Smyk odzyska dawny blask
Na elewacji warszawskiego domu towarowego znów pojawi się spiralny neon z dawną nazwą CDT. Budynek wzbogaci się też o "szklany kryształ".


Słynny warszawski dom towarowy ma odzyskać wygląd sprzed pożaru w 1975 r. Dziś elewacja domu towarowego wygląda tak, jakby przejechał po niej walec, zgniatając cały detal architektoniczny. Jest banalna i płaska. Farba się łuszczy, straszą kiczowate dekoracje i płachty reklamowe.
Firma Centrum Development & Investments (CDI) stara się teraz w ratuszu o warunki zabudowy, projekty konsultowała z urzędem konserwatora zabytków. Inwestycję chce zacząć w 2010 roku. Po jej zakończeniu na elewację Smyka powrócą dawne pionowe i poziome podziały okien oraz wielki zawijas - spiralny neon zakończony strzałką wskazującą na litery CDT. Dopiero wtedy będzie można w pełni docenić klasę tej architektury stanowiącej znakomity przykład funkcjonalizmu.
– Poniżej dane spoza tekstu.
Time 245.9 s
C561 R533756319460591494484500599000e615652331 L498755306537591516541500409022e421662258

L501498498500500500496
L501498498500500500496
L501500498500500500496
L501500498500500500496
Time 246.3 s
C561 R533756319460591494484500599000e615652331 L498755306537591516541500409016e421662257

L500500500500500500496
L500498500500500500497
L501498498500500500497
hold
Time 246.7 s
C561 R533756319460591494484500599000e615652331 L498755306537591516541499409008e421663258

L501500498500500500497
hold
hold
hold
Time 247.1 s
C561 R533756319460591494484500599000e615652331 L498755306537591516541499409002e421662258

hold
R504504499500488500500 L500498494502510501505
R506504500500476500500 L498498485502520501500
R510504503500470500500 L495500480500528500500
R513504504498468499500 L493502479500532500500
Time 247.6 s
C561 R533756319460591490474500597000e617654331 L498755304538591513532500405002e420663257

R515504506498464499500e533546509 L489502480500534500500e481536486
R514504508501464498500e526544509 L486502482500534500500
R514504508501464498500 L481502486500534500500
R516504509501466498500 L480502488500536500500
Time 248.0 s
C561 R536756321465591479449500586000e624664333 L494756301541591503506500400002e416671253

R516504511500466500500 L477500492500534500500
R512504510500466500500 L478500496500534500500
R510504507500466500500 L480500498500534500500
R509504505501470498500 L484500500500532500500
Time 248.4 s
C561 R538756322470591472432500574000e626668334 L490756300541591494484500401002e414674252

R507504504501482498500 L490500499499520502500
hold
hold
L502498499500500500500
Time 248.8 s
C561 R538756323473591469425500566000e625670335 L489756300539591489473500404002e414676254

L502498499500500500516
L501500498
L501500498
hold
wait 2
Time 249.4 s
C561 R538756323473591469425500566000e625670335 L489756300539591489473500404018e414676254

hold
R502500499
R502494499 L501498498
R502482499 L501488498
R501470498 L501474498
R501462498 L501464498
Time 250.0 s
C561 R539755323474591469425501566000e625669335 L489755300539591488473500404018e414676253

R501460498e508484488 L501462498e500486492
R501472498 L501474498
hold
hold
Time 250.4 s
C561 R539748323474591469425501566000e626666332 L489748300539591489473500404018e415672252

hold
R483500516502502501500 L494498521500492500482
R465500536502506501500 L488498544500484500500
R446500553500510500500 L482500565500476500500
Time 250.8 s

Projekt budynku powstał w 1948 r., autorami byli Zbigniew Ihnatowicz z Jerzym Romańskim. Otwarcie domu towarowego przypadło już w czasie obowiązywania doktryny realizmu socjalistycznego. Nic dziwnego, że jego architektura została poddana miażdżącej krytyce.
- Nasz nowy budynek będzie jak kryształ, który składa się z wielu mniejszych kryształów - opisał lapidarnie formę Andrzej Chołdzyński. Skala, tektonika tej architektury nawiązują do sąsiednich kamienic z XIX i początku XX wieku. Zaproponowane podcienia mają otwierać widoki na przyziemie Cedetu, a wycofana ostatnia kondygnacja - zapewnić wystarczającą ilość światła w pobliskich domach.
Intrygująco zapowiada się ostry, ekspresjonistyczny narożnik w widoku z ul. Zgoda i Szpitalnej. Na trzecim piętrze w budynku ma rosnąć drzewo. Wokół niego architekci chcą rozmieścić kawiarniane stoliki i czytelnię, a także restaurację.
Wisienką na torcie będą mozaiki. Zaprojektował je wybitny artysta Wojciech Fangor, ale nie mógł się doczekać ich realizacji.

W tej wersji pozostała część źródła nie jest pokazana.